Why the DPDP Act matters for HR
India's Digital Personal Data Protection Act, 2023 (DPDP Act) is the country's first comprehensive data privacy law, and its impact on human resources operations is profound. HR departments routinely handle some of the most sensitive personal data in any organisation — Aadhaar numbers, PAN details, salary information, medical records, background verification reports, and biometric attendance logs. Under the DPDP Act, every piece of this data is classified as "digital personal data" and is subject to strict processing rules. Organisations that fail to comply face penalties of up to ₹250 crore per violation, making this a board-level priority rather than a back-office checkbox.
The Act introduces the concept of a "Data Fiduciary" — the entity that determines the purpose and means of processing personal data. For most companies, this means the employer itself is the Data Fiduciary for employee and candidate data. The law also establishes the "Data Principal" — the individual whose data is being processed — and grants them clear rights including the right to access, correct, and erase their personal data. HR teams must understand these roles because they translate directly into operational obligations: you need lawful grounds for every piece of data you collect, and you must honour data principal requests within prescribed timelines.
Consent and purpose limitation in recruitment
One of the most immediate changes HR teams will notice is around consent during recruitment. Under the DPDP Act, collecting a candidate's resume, running background checks, or storing interview recordings all require clear, informed, and specific consent. Generic statements like "by applying, you agree to our terms" are unlikely to pass muster. Instead, you need to tell candidates exactly what data you are collecting, why you are collecting it, and how long you will retain it. If you plan to use AI-powered tools for resume screening or video interview analysis, this must be explicitly disclosed. Platforms like Workro are already designed with consent capture built into the application flow, making it simpler to demonstrate compliance during audits.

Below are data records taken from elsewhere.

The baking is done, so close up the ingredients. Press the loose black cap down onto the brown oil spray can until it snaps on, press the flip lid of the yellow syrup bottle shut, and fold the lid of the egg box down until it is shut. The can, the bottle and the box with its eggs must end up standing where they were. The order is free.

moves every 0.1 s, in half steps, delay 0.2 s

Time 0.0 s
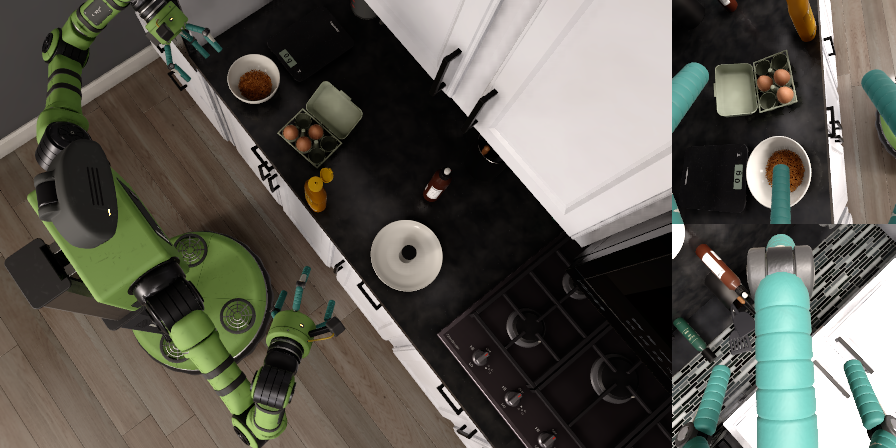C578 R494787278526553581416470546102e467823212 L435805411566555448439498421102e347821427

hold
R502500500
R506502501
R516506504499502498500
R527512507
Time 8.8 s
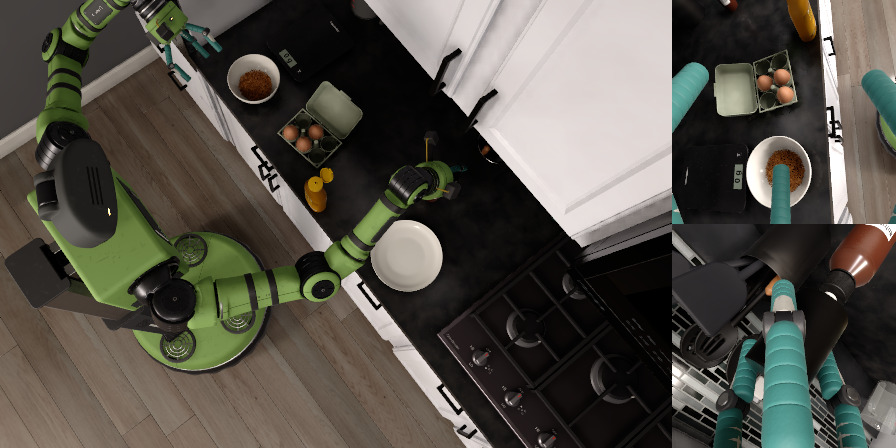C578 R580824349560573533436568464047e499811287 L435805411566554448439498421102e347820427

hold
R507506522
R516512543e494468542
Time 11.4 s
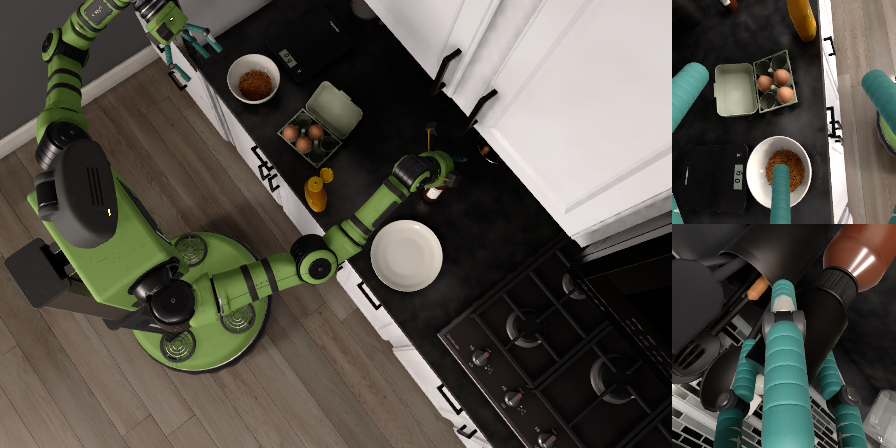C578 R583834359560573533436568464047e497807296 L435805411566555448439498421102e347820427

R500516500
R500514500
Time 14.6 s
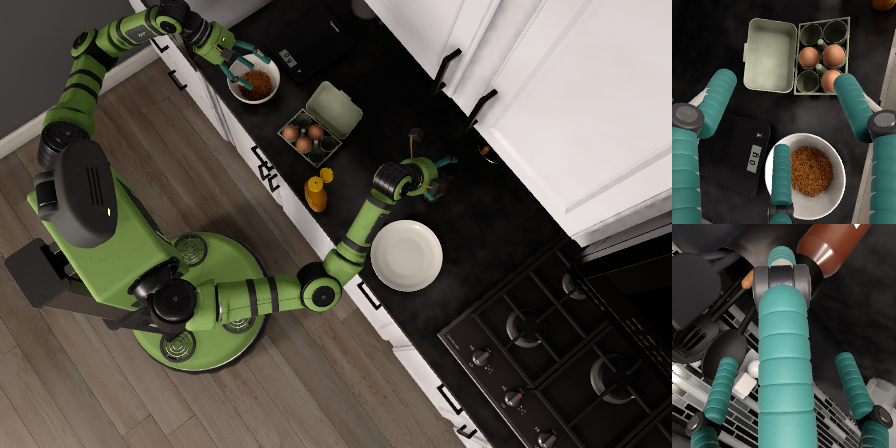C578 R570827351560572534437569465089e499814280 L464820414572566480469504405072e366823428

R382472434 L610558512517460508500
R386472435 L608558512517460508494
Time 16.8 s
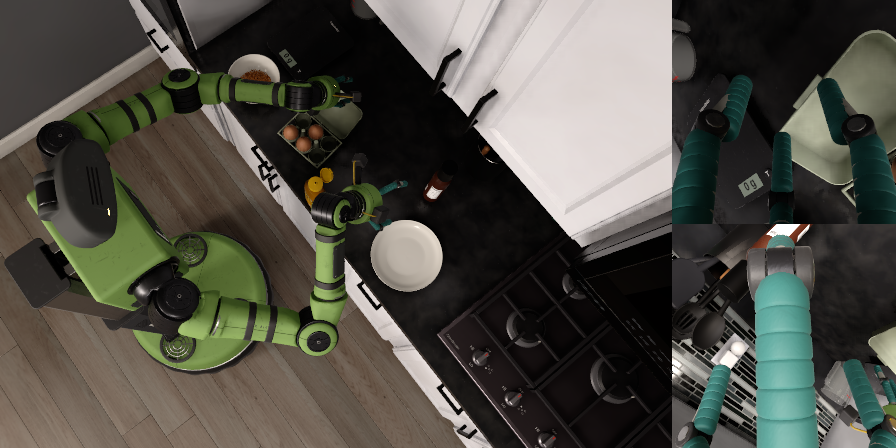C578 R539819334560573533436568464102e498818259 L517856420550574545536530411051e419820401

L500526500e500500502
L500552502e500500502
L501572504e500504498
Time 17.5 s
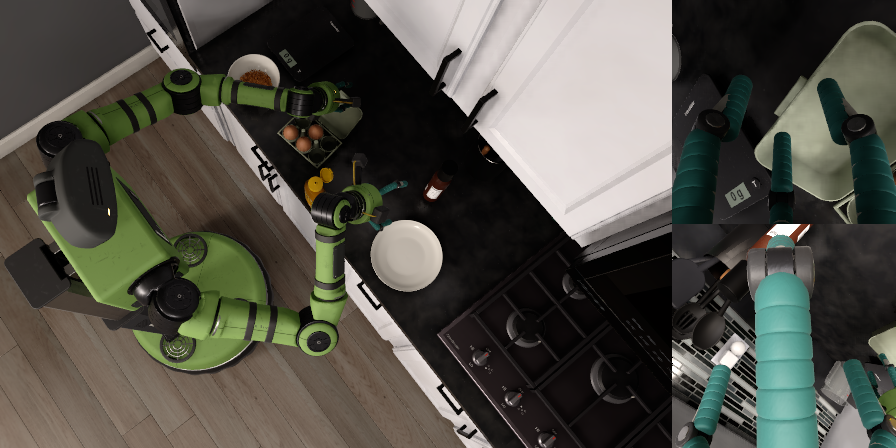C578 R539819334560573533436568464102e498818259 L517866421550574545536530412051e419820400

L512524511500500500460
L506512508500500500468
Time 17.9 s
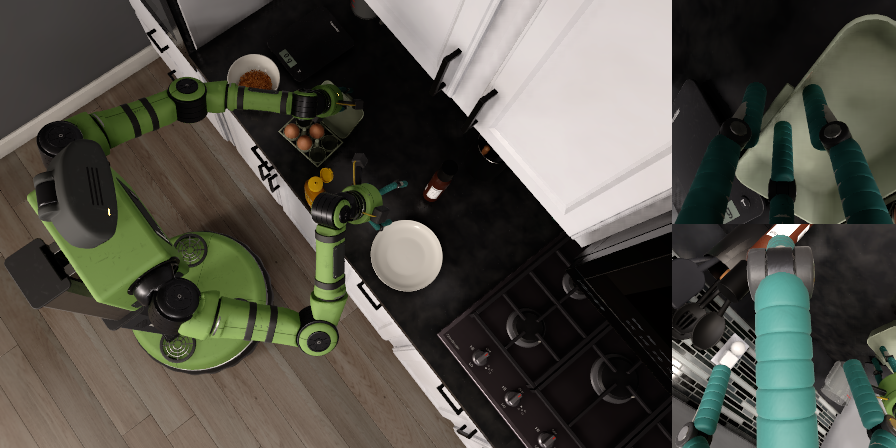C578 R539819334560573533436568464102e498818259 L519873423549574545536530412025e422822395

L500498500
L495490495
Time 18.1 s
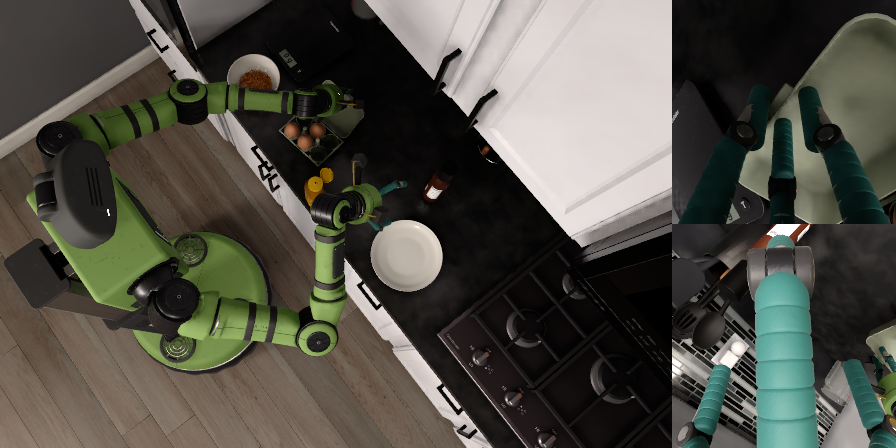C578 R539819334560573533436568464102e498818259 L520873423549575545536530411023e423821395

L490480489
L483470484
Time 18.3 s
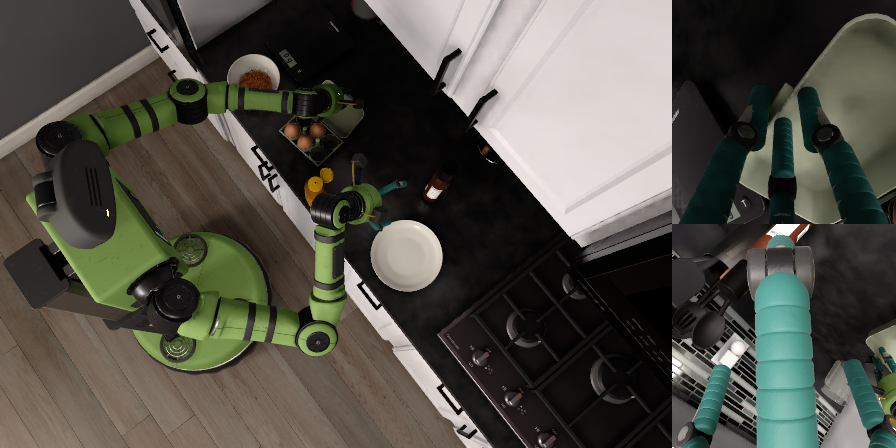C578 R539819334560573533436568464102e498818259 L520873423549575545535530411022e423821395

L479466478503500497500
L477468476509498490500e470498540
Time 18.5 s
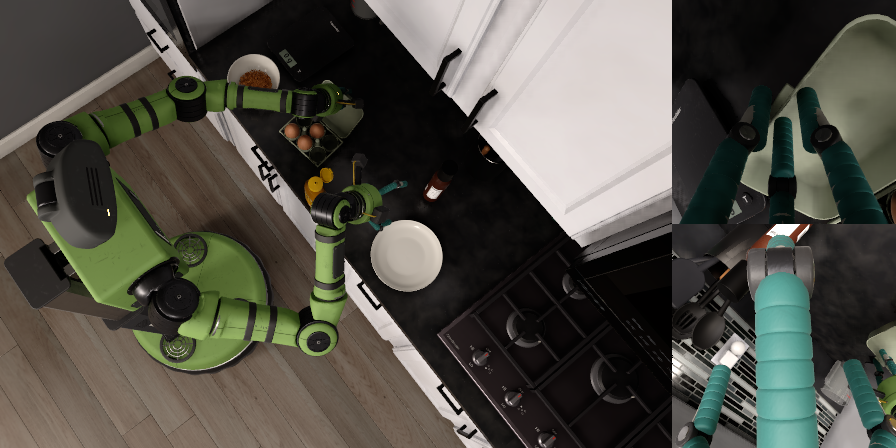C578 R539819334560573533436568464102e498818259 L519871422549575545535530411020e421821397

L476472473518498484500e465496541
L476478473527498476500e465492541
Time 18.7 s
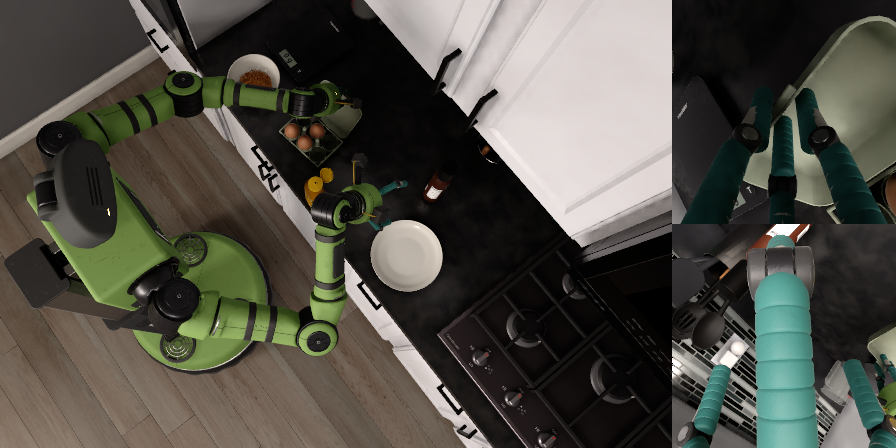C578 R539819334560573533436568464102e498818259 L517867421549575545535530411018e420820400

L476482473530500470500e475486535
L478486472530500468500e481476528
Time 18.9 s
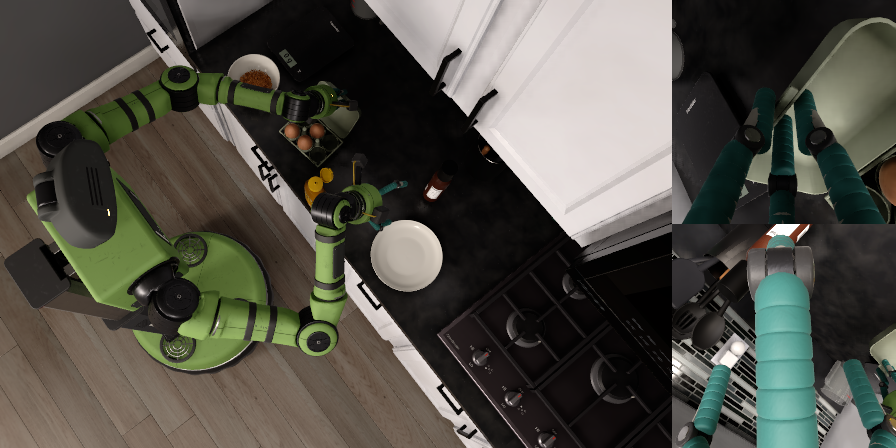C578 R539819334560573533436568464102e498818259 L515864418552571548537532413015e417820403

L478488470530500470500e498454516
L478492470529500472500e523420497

Purpose limitation is equally important. If a candidate applies for a software engineer role, you cannot repurpose their data for marketing campaigns or share it with unrelated group companies without obtaining fresh consent. This means HR teams need to audit their existing data flows — especially if resumes are stored in shared drives accessible across departments, or if candidate data is being used to train internal AI models. The Act requires that data collected for a specific purpose must be deleted once that purpose is fulfilled, which means rejected candidates' data cannot be retained indefinitely "just in case" a future role opens up. Most legal experts recommend a retention period of 6 to 12 months post-rejection, with clear disclosure to the candidate at the time of collection.
Employee data lifecycle management
Beyond recruitment, the DPDP Act affects the entire employee data lifecycle. From onboarding documents and payroll processing to performance reviews and exit formalities, every stage involves personal data that must be handled according to the law. HR teams should conduct a data mapping exercise — cataloguing every type of personal data collected, where it is stored, who has access, and what the legal basis for processing is. This exercise often reveals surprising data sprawl: employee details in spreadsheets on personal laptops, old HRIS systems that no one has audited in years, or WhatsApp groups where sensitive documents are shared casually. The DPDP Act demands that reasonable security safeguards be in place for all personal data, and demonstrating this requires proper documentation.
Practical steps for compliance
Start with these five actions: First, appoint a Data Protection Officer or equivalent internal owner for HR data compliance. Second, update your privacy notices for both candidates and employees to meet DPDP Act requirements — they must be clear, specific, and in plain language. Third, implement consent management workflows in your recruitment and HRIS systems. Fourth, establish data retention schedules with automated deletion for recruitment data, and enforce them rigorously. Fifth, train your HR team on data handling best practices — the most common breaches come from human error, not sophisticated cyberattacks. Using recruitment platforms that are built with privacy by design, such as Workro, significantly reduces the compliance burden by centralising candidate data, enforcing access controls, and maintaining audit trails automatically.